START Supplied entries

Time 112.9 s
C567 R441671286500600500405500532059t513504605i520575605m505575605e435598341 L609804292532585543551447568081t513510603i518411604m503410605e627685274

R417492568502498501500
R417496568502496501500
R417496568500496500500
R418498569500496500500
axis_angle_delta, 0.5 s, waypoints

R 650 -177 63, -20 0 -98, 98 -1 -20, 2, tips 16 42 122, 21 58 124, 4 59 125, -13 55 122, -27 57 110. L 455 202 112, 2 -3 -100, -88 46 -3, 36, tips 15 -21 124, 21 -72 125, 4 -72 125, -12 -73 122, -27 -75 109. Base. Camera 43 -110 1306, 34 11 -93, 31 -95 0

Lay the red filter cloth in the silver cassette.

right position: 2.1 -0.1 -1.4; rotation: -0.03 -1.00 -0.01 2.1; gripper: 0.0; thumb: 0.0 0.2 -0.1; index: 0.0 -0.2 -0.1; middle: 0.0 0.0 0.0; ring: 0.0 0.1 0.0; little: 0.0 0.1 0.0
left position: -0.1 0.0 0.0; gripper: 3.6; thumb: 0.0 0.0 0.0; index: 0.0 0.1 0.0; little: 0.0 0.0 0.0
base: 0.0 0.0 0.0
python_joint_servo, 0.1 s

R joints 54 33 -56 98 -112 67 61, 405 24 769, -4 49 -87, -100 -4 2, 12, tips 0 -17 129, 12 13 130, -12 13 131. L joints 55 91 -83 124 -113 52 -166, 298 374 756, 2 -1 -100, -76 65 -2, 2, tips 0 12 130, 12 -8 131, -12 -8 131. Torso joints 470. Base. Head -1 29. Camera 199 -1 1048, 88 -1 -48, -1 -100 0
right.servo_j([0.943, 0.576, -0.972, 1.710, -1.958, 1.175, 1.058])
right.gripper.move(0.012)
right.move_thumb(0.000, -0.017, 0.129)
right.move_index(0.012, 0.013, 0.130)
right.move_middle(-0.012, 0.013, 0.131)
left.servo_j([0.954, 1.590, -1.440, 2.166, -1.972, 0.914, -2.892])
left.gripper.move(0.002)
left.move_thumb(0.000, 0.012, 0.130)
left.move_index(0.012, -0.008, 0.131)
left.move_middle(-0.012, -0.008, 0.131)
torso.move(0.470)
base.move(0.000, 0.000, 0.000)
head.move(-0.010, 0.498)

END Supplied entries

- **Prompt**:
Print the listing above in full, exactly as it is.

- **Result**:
Time 112.9 s
C567 R441671286500600500405500532059t513504605i520575605m505575605e435598341 L609804292532585543551447568081t513510603i518411604m503410605e627685274

R417492568502498501500
R417496568502496501500
R417496568500496500500
R418498569500496500500
axis_angle_delta, 0.5 s, waypoints

R 650 -177 63, -20 0 -98, 98 -1 -20, 2, tips 16 42 122, 21 58 124, 4 59 125, -13 55 122, -27 57 110. L 455 202 112, 2 -3 -100, -88 46 -3, 36, tips 15 -21 124, 21 -72 125, 4 -72 125, -12 -73 122, -27 -75 109. Base. Camera 43 -110 1306, 34 11 -93, 31 -95 0

Lay the red filter cloth in the silver cassette.

right position: 2.1 -0.1 -1.4; rotation: -0.03 -1.00 -0.01 2.1; gripper: 0.0; thumb: 0.0 0.2 -0.1; index: 0.0 -0.2 -0.1; middle: 0.0 0.0 0.0; ring: 0.0 0.1 0.0; little: 0.0 0.1 0.0
left position: -0.1 0.0 0.0; gripper: 3.6; thumb: 0.0 0.0 0.0; index: 0.0 0.1 0.0; little: 0.0 0.0 0.0
base: 0.0 0.0 0.0
python_joint_servo, 0.1 s

R joints 54 33 -56 98 -112 67 61, 405 24 769, -4 49 -87, -100 -4 2, 12, tips 0 -17 129, 12 13 130, -12 13 131. L joints 55 91 -83 124 -113 52 -166, 298 374 756, 2 -1 -100, -76 65 -2, 2, tips 0 12 130, 12 -8 131, -12 -8 131. Torso joints 470. Base. Head -1 29. Camera 199 -1 1048, 88 -1 -48, -1 -100 0
right.servo_j([0.943, 0.576, -0.972, 1.710, -1.958, 1.175, 1.058])
right.gripper.move(0.012)
right.move_thumb(0.000, -0.017, 0.129)
right.move_index(0.012, 0.013, 0.130)
right.move_middle(-0.012, 0.013, 0.131)
left.servo_j([0.954, 1.590, -1.440, 2.166, -1.972, 0.914, -2.892])
left.gripper.move(0.002)
left.move_thumb(0.000, 0.012, 0.130)
left.move_index(0.012, -0.008, 0.131)
left.move_middle(-0.012, -0.008, 0.131)
torso.move(0.470)
base.move(0.000, 0.000, 0.000)
head.move(-0.010, 0.498)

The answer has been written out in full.